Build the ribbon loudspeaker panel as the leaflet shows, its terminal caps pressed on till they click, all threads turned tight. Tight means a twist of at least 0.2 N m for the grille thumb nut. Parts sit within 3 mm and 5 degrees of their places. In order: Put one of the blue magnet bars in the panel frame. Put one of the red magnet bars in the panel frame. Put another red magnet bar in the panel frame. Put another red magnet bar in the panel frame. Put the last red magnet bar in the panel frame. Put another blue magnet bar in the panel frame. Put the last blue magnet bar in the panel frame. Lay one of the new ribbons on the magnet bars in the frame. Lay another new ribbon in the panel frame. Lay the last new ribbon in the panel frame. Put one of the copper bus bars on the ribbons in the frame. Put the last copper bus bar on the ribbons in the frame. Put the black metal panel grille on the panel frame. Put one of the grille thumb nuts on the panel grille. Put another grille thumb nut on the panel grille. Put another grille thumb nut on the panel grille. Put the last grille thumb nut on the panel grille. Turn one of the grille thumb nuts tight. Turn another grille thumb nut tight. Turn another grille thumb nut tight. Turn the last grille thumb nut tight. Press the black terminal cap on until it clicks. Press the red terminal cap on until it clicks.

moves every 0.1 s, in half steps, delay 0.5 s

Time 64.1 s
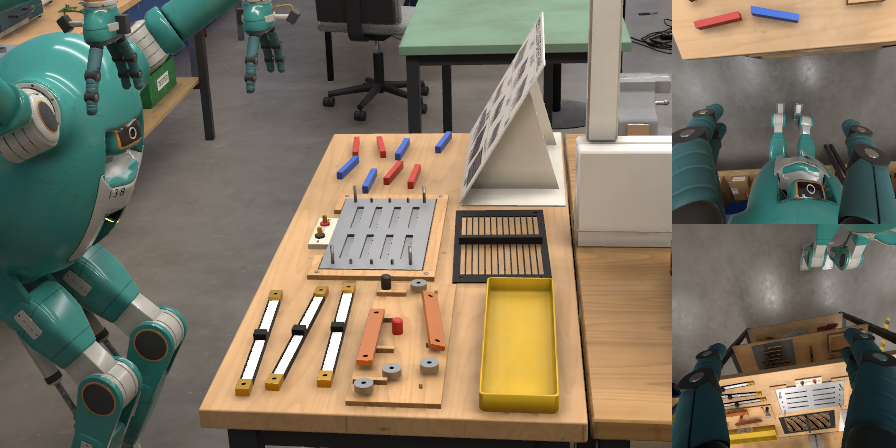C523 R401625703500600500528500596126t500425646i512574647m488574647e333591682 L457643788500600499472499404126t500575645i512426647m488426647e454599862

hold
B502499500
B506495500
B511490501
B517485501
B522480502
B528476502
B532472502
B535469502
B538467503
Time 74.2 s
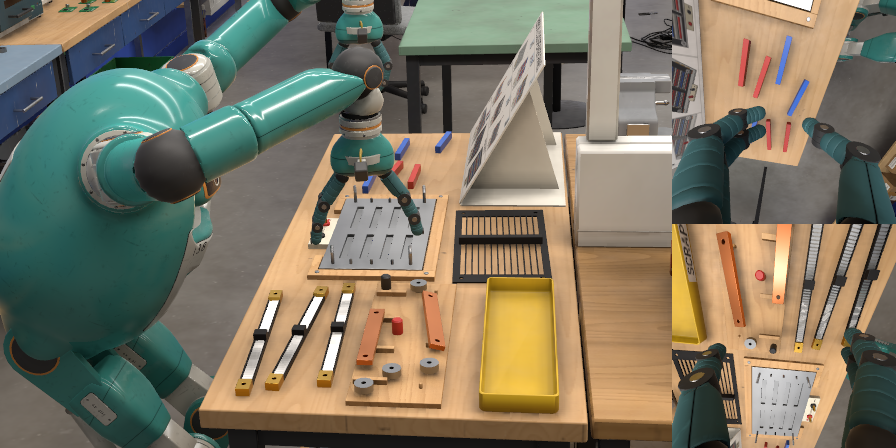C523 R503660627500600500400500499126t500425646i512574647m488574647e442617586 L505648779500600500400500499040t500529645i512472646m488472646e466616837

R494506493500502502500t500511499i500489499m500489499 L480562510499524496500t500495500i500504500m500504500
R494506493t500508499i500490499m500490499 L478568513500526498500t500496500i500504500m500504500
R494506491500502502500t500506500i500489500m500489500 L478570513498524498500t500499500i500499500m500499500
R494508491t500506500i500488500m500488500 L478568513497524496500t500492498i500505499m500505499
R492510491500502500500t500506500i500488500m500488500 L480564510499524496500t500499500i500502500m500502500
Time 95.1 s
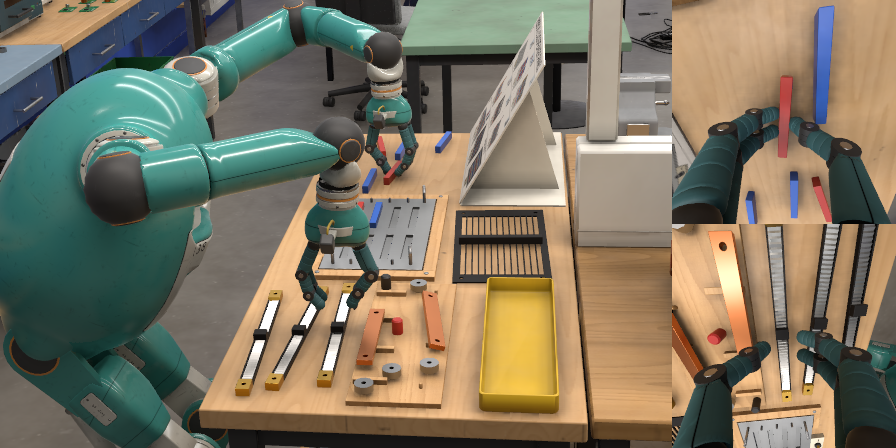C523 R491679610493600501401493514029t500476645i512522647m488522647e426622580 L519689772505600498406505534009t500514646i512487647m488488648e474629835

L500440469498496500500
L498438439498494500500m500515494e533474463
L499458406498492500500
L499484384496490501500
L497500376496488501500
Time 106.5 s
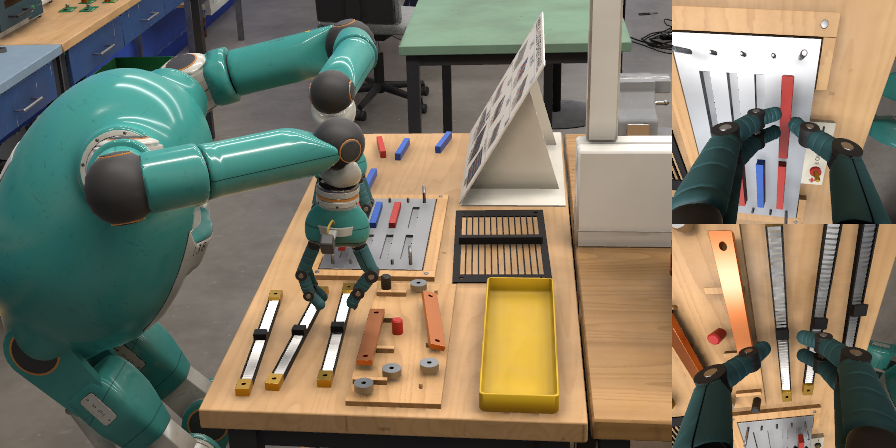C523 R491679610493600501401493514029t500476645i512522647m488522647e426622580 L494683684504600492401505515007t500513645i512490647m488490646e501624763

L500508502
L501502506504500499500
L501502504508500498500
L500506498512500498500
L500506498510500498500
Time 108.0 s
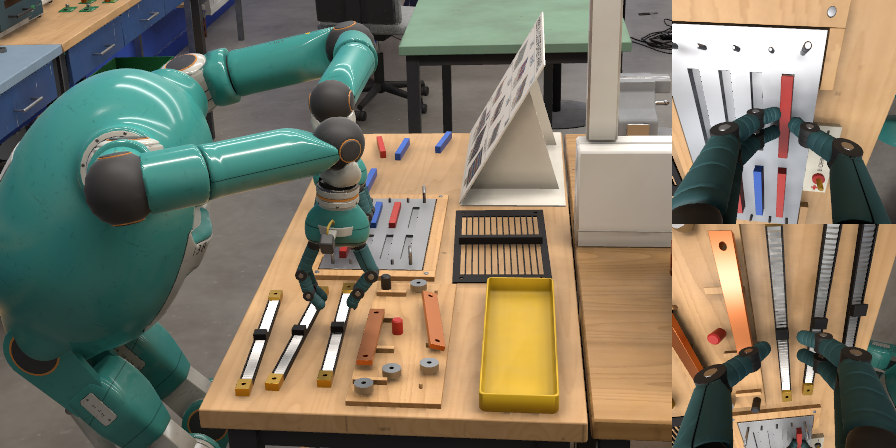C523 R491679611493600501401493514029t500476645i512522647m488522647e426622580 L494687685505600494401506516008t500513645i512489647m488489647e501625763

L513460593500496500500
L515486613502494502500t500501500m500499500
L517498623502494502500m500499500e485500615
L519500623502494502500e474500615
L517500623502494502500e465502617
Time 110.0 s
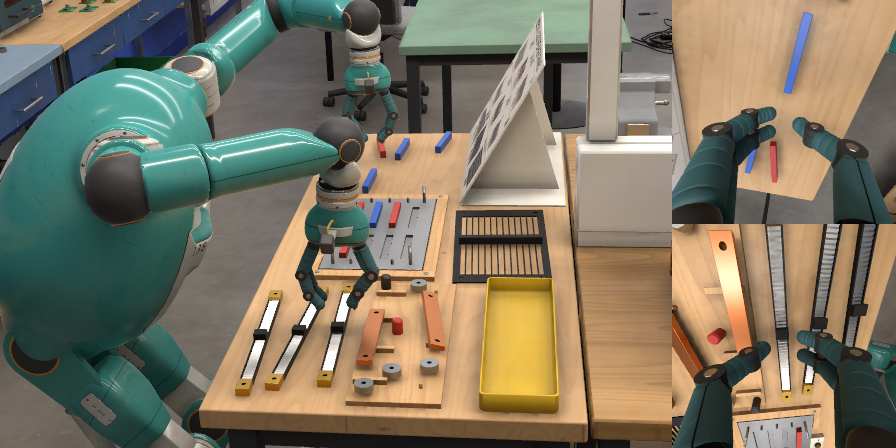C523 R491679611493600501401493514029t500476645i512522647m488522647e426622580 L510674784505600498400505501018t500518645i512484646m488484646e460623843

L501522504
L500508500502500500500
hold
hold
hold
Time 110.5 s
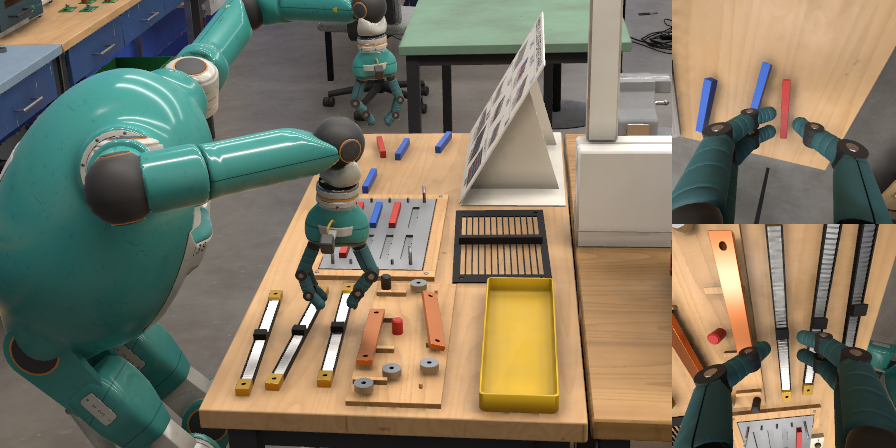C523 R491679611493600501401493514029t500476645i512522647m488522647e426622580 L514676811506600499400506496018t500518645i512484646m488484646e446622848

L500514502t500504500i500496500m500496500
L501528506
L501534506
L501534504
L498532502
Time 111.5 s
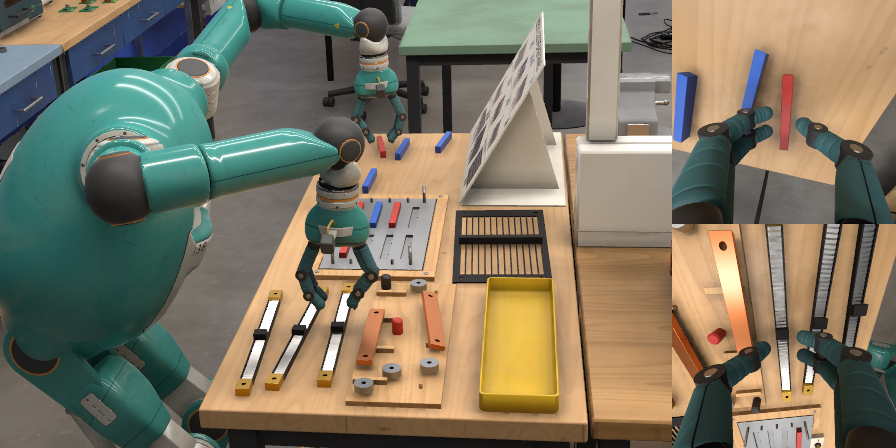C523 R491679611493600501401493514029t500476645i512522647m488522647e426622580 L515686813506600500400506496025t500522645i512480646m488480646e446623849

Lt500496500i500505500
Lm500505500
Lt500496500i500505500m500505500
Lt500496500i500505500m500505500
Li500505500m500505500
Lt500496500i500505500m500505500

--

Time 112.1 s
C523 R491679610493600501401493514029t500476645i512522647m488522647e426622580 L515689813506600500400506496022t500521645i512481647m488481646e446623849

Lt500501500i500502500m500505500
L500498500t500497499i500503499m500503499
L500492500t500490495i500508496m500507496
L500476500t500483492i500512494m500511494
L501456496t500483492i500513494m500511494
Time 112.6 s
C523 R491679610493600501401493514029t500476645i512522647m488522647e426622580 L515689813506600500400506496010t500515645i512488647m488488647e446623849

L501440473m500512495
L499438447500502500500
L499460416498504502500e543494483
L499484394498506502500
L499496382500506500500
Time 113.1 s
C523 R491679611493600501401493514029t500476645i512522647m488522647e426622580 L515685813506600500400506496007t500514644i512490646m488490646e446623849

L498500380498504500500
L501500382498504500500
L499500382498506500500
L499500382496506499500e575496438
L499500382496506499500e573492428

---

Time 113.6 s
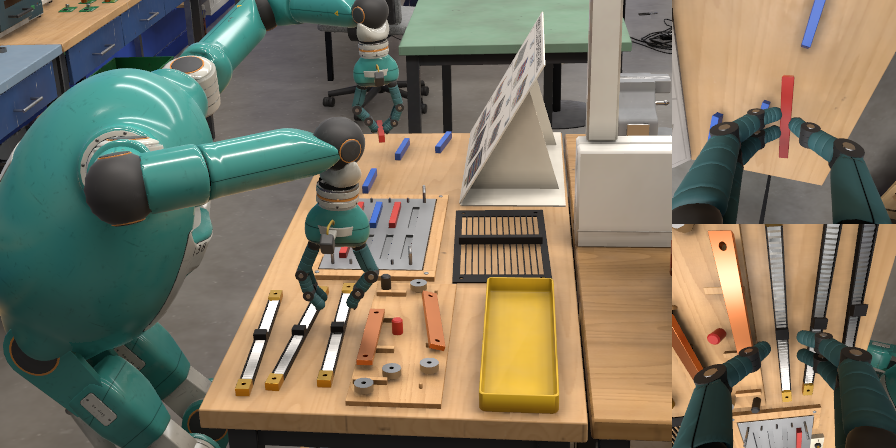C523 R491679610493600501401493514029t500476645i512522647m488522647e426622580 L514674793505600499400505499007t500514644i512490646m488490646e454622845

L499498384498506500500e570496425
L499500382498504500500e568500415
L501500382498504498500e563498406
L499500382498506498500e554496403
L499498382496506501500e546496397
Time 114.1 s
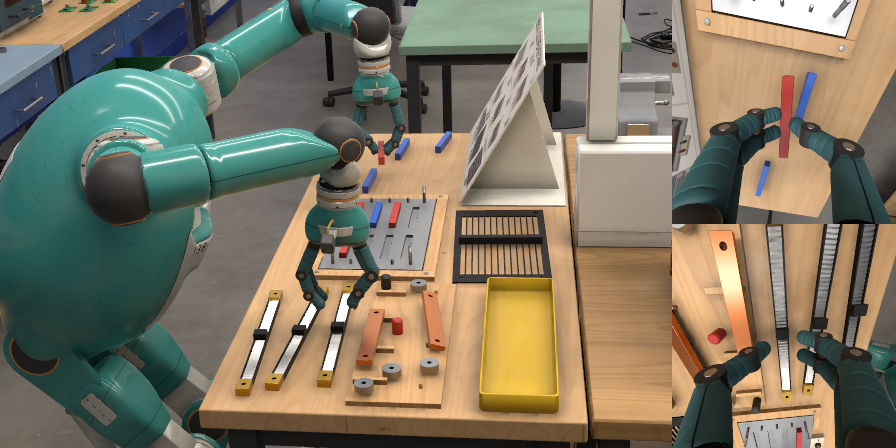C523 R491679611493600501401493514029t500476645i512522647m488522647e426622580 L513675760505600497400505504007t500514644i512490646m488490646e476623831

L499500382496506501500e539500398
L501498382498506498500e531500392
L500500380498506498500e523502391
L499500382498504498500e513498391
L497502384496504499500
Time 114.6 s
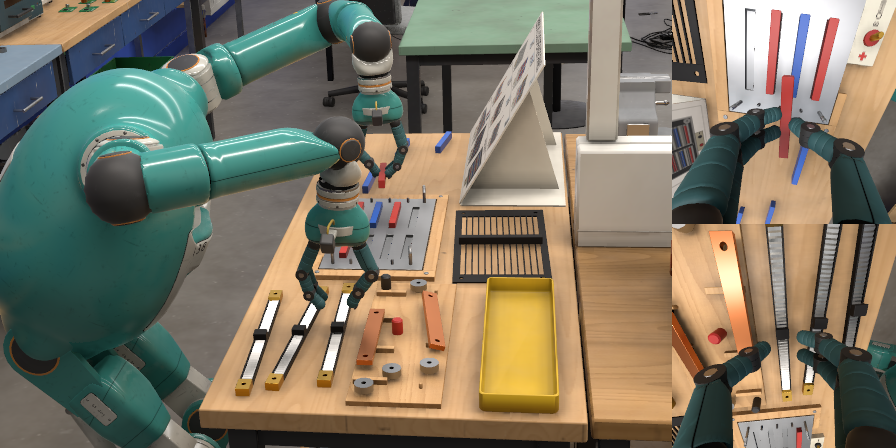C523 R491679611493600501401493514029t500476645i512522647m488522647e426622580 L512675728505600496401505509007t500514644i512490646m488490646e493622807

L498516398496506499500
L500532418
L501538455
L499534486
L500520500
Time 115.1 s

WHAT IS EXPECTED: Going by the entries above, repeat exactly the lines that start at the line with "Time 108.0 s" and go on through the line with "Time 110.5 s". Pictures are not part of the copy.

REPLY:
Time 108.0 s
C523 R491679611493600501401493514029t500476645i512522647m488522647e426622580 L494687685505600494401506516008t500513645i512489647m488489647e501625763

L513460593500496500500
L515486613502494502500t500501500m500499500
L517498623502494502500m500499500e485500615
L519500623502494502500e474500615
L517500623502494502500e465502617
Time 110.0 s
C523 R491679611493600501401493514029t500476645i512522647m488522647e426622580 L510674784505600498400505501018t500518645i512484646m488484646e460623843

L501522504
L500508500502500500500
hold
hold
hold
Time 110.5 s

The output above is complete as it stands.